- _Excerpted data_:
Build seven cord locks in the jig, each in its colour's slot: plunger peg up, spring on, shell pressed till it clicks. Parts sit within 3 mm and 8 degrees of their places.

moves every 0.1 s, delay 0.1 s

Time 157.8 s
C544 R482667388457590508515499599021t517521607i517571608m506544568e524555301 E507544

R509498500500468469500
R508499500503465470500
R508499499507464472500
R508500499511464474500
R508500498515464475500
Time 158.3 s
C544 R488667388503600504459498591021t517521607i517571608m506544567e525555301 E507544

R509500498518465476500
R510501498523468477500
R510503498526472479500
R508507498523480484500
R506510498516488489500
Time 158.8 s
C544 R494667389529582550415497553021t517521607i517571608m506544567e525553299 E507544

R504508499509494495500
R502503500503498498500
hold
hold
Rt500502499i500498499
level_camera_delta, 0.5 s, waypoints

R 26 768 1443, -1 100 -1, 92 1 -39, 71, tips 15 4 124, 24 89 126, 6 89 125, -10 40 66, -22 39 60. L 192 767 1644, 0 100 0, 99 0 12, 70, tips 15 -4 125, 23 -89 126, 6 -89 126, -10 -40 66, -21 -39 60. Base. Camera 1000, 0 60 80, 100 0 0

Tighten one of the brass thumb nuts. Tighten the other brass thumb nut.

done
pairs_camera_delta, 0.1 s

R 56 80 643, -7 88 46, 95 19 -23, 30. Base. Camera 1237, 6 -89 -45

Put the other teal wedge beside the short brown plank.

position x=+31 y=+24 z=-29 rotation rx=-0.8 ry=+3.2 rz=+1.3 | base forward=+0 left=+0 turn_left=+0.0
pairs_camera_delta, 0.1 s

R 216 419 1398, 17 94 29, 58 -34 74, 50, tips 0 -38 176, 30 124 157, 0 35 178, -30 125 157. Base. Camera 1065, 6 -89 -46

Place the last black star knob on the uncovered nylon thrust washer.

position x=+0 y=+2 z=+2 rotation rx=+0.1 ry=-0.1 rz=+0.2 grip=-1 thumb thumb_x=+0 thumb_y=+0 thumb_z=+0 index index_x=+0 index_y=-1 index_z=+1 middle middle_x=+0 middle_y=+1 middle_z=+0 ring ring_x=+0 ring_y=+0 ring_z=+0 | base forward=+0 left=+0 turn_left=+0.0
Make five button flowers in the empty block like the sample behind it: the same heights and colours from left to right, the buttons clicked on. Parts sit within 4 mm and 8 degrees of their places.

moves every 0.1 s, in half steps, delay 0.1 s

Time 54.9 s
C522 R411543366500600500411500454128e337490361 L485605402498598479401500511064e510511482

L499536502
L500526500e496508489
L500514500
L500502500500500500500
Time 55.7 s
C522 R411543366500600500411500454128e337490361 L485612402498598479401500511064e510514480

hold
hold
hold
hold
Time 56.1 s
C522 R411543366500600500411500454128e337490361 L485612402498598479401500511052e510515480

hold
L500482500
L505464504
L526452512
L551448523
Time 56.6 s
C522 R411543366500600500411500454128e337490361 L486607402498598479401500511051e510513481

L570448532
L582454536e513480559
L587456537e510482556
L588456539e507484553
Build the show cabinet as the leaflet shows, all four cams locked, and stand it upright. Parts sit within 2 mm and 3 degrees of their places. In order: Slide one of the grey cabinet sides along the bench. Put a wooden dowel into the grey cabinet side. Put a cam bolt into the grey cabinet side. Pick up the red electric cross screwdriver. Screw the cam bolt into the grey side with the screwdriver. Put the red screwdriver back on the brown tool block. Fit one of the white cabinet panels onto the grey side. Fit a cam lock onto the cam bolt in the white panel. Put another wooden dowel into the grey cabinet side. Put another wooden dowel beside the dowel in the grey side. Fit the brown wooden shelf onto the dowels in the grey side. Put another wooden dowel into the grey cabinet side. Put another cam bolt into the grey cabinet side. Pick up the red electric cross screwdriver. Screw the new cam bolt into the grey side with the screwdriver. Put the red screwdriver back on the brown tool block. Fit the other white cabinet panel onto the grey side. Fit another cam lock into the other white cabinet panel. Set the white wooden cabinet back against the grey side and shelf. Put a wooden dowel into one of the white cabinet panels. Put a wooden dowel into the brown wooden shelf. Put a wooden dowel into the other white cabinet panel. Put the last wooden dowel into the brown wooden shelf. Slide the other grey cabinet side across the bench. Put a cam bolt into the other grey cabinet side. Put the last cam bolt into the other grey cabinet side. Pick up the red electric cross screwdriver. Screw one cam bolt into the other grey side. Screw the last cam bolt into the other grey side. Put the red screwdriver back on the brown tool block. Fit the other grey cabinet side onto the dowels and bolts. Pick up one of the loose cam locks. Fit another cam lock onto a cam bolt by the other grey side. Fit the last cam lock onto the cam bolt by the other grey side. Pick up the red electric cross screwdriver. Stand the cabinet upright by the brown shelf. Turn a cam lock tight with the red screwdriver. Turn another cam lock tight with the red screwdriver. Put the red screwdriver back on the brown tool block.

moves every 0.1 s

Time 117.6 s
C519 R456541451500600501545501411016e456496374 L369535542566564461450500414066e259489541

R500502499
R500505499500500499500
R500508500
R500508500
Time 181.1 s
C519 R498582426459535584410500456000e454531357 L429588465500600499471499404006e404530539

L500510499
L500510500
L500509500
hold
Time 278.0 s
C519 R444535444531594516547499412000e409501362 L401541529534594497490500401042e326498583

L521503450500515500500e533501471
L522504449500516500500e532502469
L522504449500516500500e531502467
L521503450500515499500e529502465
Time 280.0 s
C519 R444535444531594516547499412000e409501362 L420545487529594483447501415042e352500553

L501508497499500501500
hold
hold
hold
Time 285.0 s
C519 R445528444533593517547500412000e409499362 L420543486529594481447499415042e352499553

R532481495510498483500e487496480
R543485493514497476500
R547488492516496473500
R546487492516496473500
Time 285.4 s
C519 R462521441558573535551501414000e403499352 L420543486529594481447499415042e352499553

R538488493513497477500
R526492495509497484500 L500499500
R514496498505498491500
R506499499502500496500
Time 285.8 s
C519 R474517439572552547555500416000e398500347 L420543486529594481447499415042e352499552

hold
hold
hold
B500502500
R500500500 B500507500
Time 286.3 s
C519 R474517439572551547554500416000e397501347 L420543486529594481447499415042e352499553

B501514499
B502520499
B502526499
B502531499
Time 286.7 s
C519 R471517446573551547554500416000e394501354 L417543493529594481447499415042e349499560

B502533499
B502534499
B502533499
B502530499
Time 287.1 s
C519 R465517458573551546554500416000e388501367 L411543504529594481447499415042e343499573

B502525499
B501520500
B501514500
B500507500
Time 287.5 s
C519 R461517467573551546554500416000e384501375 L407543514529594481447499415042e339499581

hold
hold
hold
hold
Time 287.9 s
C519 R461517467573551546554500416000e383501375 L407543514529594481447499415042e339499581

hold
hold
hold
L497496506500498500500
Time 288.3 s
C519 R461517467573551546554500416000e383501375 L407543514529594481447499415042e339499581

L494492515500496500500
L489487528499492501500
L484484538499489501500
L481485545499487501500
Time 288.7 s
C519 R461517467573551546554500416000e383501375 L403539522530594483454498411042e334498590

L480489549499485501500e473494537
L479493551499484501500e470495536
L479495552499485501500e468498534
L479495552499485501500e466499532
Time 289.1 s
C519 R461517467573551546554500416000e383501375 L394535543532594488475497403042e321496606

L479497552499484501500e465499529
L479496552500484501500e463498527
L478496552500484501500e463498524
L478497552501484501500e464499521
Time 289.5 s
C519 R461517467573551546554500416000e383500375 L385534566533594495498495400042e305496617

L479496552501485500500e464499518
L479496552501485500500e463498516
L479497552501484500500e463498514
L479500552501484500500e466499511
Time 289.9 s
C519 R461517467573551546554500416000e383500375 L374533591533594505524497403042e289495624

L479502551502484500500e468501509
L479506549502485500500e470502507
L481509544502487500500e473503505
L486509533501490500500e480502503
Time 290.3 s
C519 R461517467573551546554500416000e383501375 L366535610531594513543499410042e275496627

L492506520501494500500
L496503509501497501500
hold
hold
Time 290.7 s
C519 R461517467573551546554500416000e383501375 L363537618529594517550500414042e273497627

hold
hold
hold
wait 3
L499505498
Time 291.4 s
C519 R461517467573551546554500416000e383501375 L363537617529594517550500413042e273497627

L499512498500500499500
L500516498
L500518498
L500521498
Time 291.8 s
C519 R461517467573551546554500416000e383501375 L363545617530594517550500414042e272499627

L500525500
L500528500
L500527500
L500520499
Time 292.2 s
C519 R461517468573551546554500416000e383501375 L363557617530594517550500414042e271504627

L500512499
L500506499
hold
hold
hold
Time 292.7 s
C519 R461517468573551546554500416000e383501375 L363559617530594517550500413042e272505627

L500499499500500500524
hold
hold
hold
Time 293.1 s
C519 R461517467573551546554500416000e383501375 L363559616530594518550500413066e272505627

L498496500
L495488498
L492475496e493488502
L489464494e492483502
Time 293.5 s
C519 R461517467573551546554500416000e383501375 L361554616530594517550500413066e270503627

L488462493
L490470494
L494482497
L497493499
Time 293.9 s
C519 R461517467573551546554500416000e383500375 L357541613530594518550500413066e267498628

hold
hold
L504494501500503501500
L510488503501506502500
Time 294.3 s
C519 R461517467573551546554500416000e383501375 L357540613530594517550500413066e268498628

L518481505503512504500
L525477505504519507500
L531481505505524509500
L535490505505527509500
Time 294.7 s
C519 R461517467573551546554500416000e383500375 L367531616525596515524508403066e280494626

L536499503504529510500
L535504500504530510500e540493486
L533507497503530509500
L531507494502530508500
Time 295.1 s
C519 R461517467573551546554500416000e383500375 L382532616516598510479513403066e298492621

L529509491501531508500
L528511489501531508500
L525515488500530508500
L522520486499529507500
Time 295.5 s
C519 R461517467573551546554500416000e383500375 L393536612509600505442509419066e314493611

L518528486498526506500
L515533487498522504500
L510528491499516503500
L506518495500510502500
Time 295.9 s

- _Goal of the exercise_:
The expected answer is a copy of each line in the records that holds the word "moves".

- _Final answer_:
moves every 0.1 s, delay 0.1 s
moves every 0.1 s, in half steps, delay 0.1 s
moves every 0.1 s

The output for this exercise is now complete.